A larger stencil size not only increases the computational cost to compute the stencil weights but also leads to more non-zero entries in the stiffness matrix. We hence conclude that RBF-FD using PHS and polynomial augmentation with a large degree \(\ell \) is not suitable/efficient for Cartesian nodes since the stencil size should increase with the degree \(\ell \) of polynomial augmentation as for example suggested in (4.5).

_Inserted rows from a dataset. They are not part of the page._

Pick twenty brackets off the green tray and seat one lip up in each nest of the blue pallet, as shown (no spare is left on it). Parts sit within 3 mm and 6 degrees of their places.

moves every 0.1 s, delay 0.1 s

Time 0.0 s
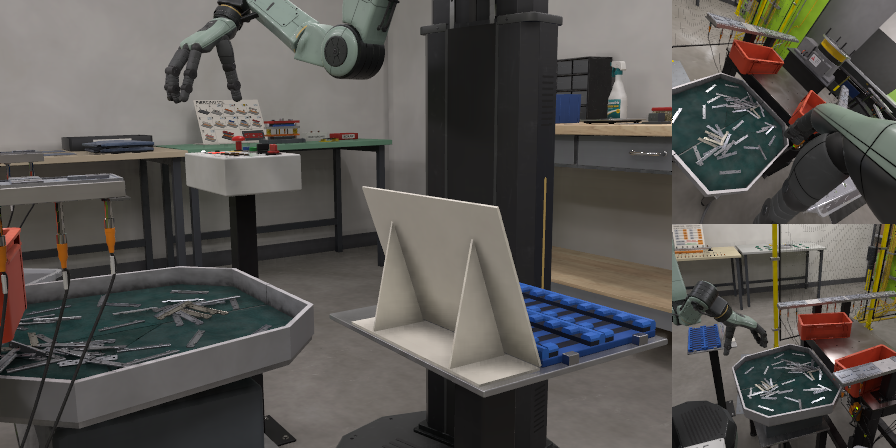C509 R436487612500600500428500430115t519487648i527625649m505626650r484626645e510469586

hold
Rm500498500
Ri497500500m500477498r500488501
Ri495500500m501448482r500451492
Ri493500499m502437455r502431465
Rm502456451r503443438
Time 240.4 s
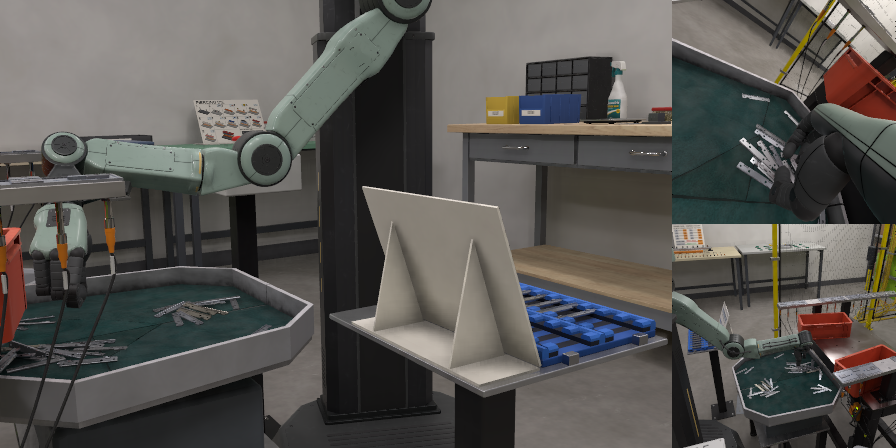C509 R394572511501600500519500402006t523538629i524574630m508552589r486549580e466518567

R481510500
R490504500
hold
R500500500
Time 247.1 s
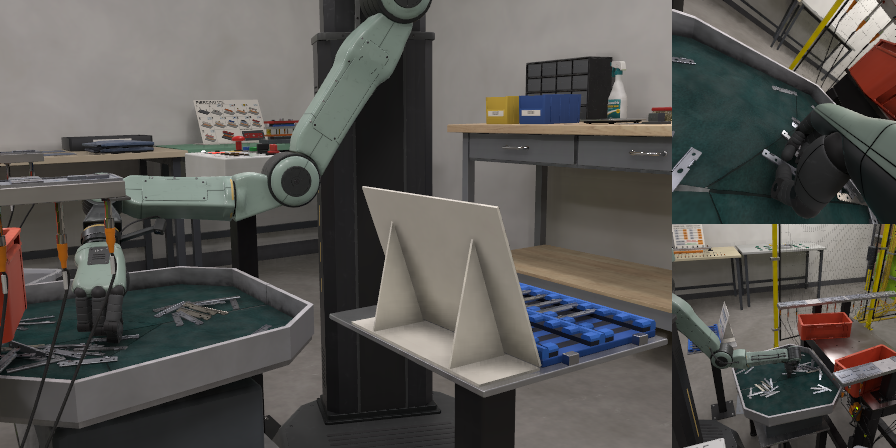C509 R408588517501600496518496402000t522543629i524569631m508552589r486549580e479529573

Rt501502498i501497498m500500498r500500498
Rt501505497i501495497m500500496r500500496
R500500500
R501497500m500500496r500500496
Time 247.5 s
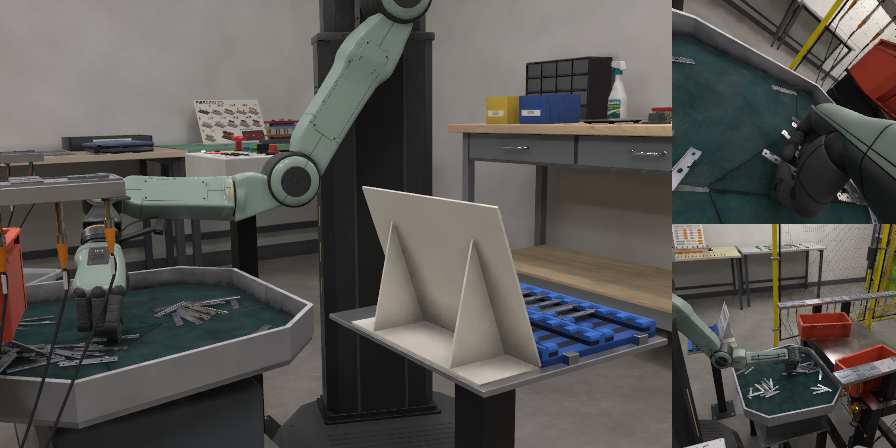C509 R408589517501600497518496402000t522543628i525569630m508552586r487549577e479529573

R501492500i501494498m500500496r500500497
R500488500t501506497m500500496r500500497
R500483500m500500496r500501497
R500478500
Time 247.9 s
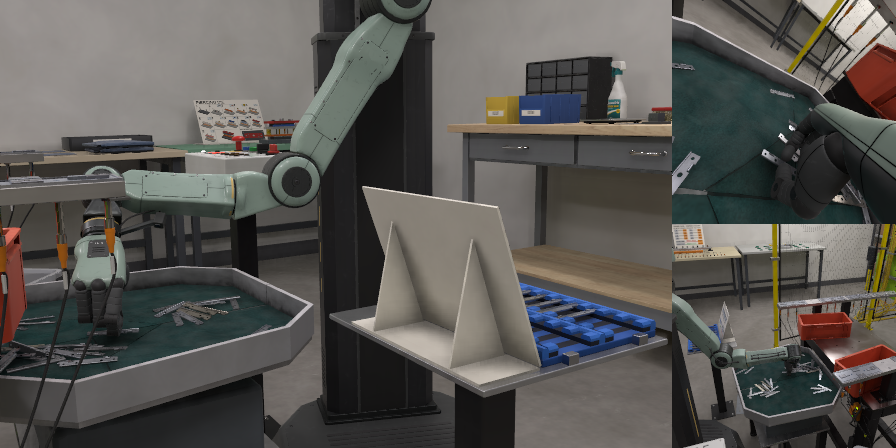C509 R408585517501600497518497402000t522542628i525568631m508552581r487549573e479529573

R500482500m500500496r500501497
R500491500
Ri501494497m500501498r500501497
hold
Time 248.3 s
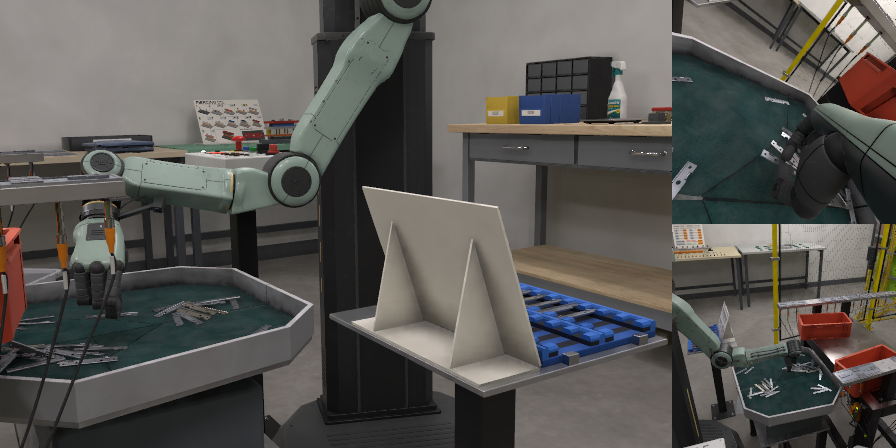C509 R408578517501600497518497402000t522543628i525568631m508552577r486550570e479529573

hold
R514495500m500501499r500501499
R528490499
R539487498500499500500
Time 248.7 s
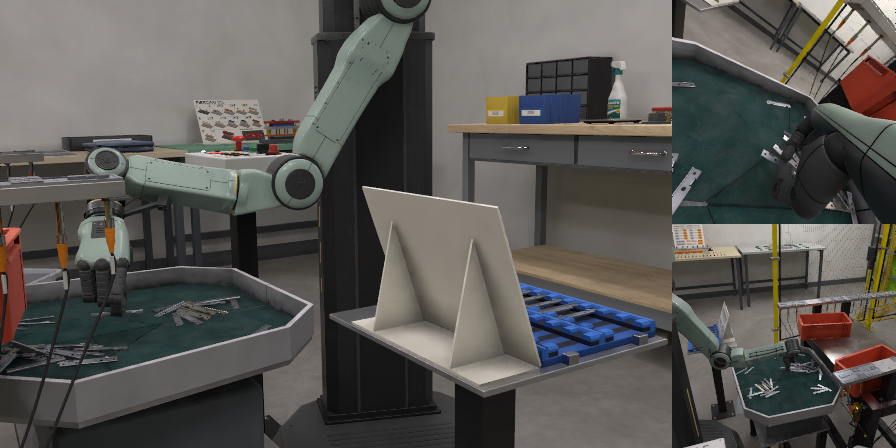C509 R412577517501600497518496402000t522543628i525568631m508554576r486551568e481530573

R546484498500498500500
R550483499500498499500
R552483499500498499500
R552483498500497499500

Compared to the search for a best shape parameter in infinitely smooth RBFs, the sensitivity of the results when moving away from the optimal setting is much reduced here.

In Fig. 7, we show results for the PHS(k) generating functions with stencil sizes given by (4.5), polynomial augmentation of degree \(\ell = 3\) with \(k \in \{2, \ldots , 5\}\), \(\ell = 5\) with \(k \in \{2, \ldots , 7\}\) and \(\ell \; {\in \{6,} \; 8\}\) with \(k \in \{2, \ldots , 8\}\) (\(\ell \ge 5\) only for Halton nodes since the stencil size for Cartesian nodes according to (4.5) would be rather large). In particular, in these tests k and \(\ell \) are no longer connected via (3.6) or (4.1). However, the polynomial degree \(\ell \) now determines the stencil size via (4.5). These tests show that violating the unisolvency condition (3.4) (by using \((k,\ell )\) combinations (5, 3), (7, 5), (8, 6)) significantly increases the error (4.2) and the condition numbers of the weight and stiffness matrices. The results for \(\ell = 8\) in combination with \(k = 2\) show that additionally (as mentioned in [62]) it can be problematic if k is too small. Furthermore, it can be observed that using higher values of k than those given by (3.6) can further decrease the error. The equation (3.2) for the convergence order can be interpreted in the way that for increasing N and \(\ell \), the other parameters n and k become less influential. Our numerical tests indicate that for our settings (4.1) leads to smaller approximation errors compared to (3.6). However, [62] points out that using a larger k than given by (3.6) can lead to numerical instabilities (especially for a large degree \(\ell \)).

The plots in the last row show results that have been computed without scaling and shifting, i. e., using (2.8) instead of (4.4). Comparing with the plots directly above, it can be seen that shifting and scaling has an effect on the condition numbers of the weight matrices but leads to hardly noticible changes in the approximation errors (except for \(k=2\)).

Fig. 7

Error (4.2) and condition numbers as a function of the number of nodes for the PHS(k) generating function \(r^{2k-1}\) with polynomial augmentation of degree \(\ell = 3\) with \(k \in \{2, \ldots , 5\}\), \(\ell = 5\) with \(k \in \{2, \ldots , 7\}\) and \(\ell \; \in \{6, \; 8\}\) with \(k \in \{2, \ldots , 8\}\) (last row without scaling and shifting, i. e., using (2.8) instead of (4.4)) and stencil sizes n given by (4.5)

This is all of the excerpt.